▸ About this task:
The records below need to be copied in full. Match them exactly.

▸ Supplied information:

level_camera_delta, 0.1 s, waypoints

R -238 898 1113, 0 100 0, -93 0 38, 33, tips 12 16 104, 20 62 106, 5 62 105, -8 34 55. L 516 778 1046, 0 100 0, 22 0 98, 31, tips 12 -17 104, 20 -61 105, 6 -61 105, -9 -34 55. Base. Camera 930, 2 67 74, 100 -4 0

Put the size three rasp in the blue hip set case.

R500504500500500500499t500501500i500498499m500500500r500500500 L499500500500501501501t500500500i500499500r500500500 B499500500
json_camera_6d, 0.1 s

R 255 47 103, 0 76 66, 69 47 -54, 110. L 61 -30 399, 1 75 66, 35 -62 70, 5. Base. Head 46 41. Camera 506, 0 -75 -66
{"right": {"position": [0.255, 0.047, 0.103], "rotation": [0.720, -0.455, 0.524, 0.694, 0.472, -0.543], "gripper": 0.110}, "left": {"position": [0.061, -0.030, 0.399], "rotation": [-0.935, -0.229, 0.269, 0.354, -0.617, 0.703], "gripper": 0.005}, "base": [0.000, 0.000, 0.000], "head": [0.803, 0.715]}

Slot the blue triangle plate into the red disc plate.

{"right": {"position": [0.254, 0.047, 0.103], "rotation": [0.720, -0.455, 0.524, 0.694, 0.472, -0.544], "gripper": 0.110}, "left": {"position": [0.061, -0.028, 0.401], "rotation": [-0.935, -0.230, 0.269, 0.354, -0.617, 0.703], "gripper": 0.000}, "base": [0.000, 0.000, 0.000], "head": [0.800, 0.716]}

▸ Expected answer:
level_camera_delta, 0.1 s, waypoints

R -238 898 1113, 0 100 0, -93 0 38, 33, tips 12 16 104, 20 62 106, 5 62 105, -8 34 55. L 516 778 1046, 0 100 0, 22 0 98, 31, tips 12 -17 104, 20 -61 105, 6 -61 105, -9 -34 55. Base. Camera 930, 2 67 74, 100 -4 0

Put the size three rasp in the blue hip set case.

R500504500500500500499t500501500i500498499m500500500r500500500 L499500500500501501501t500500500i500499500r500500500 B499500500
json_camera_6d, 0.1 s

R 255 47 103, 0 76 66, 69 47 -54, 110. L 61 -30 399, 1 75 66, 35 -62 70, 5. Base. Head 46 41. Camera 506, 0 -75 -66
{"right": {"position": [0.255, 0.047, 0.103], "rotation": [0.720, -0.455, 0.524, 0.694, 0.472, -0.543], "gripper": 0.110}, "left": {"position": [0.061, -0.030, 0.399], "rotation": [-0.935, -0.229, 0.269, 0.354, -0.617, 0.703], "gripper": 0.005}, "base": [0.000, 0.000, 0.000], "head": [0.803, 0.715]}

Slot the blue triangle plate into the red disc plate.

{"right": {"position": [0.254, 0.047, 0.103], "rotation": [0.720, -0.455, 0.524, 0.694, 0.472, -0.544], "gripper": 0.110}, "left": {"position": [0.061, -0.028, 0.401], "rotation": [-0.935, -0.230, 0.269, 0.354, -0.617, 0.703], "gripper": 0.000}, "base": [0.000, 0.000, 0.000], "head": [0.800, 0.716]}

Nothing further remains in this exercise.